Jones Lang LaSalle has over 50 years of experience in Asia Pacific, with over 16,000 employees operating in more than 70 offices in 13 countries across the region.


About Jones Lang LaSalle Meghraj

Jones Lang LaSalle Meghraj, the Indian operations of Jones Lang LaSalle, is the premiere and largest real estate professional services firm in India. With an extensive geographic footprint across ten cities (Delhi, Mumbai, Bangalore, Pune, Chennai, Hyderabad, Kolkata, Kochi, Chandigarh and Coimbatore) and a staff strength of over 3300, the firm provides investors, developers, local corporates and multinational companies with a comprehensive range of services including research, consultancy, transactions, project and development services, integrated facility management, property management, capital markets, residential, hotels and retail advisory. For further information, please visit www.jllm.co.in

About Colonial First State Property Management

Established in 1983, Colonial First State Property Management (CFSPM), is today one of Australia’s largest full service property development, management and leasing specialists.
CFSPM has acquired more than two decades of intelligence on Australia’s retail property markets, with the iconic Chadstone Shopping Centre in Victoria remaining as one of its outstanding achievements.

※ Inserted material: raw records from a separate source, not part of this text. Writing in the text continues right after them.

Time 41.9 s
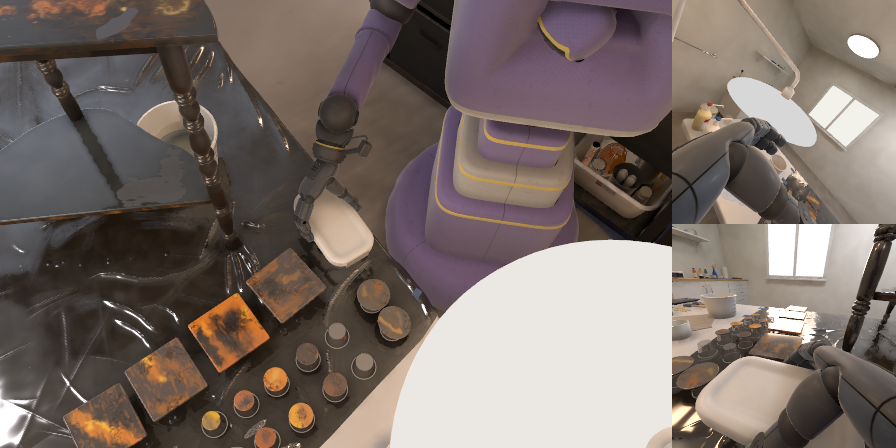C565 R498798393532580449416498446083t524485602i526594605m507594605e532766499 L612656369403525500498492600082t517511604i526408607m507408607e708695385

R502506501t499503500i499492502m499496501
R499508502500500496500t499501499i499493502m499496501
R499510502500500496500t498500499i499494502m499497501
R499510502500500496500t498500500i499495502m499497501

Since inception, CFSPM has undertaken more than 25 major shopping centre developments and now manages 36 centres on behalf of third party clients in every state of Australia.

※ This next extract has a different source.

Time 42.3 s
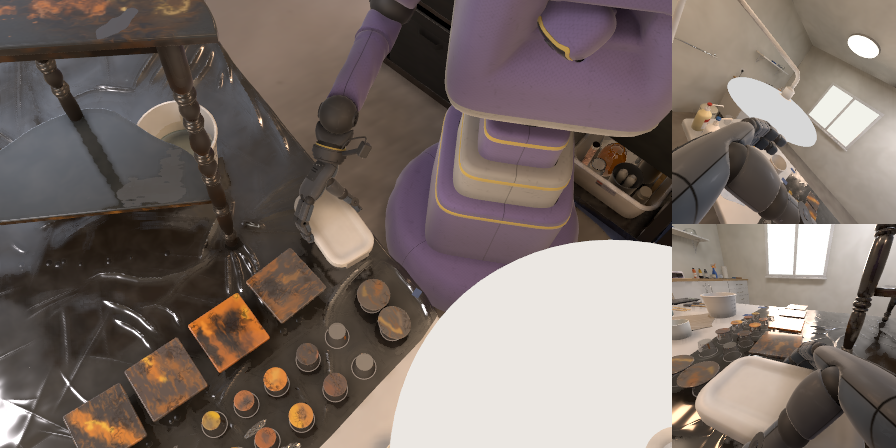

As a member of Colonial First State Global Asset Management, the largest manager of Australian-sourced funds, CFSPM provides critical services to a range of assets held within Colonial First State Global Asset Management’s suite of listed and unlisted property funds and mandates. These services, covering the gamut of retail and office property requirements, are also provided to other third party clients outside the Colonial family of companies. Ultimately, CFSPM’s key point of difference in the market place is the fact it has 700 professionals on the ground at any given time. This means CFSPM is close to the issues at hand and able to react quickly and strategically in every situation.

CFSPM has expanded its capabilities beyond the retail sector and is steadily growing its operations in the office sector. The business is committed to growing both parts of the business. With a core focus on maximising investors’ returns on an asset by asset basis, CFSPM is a critical component of our property investment management offering.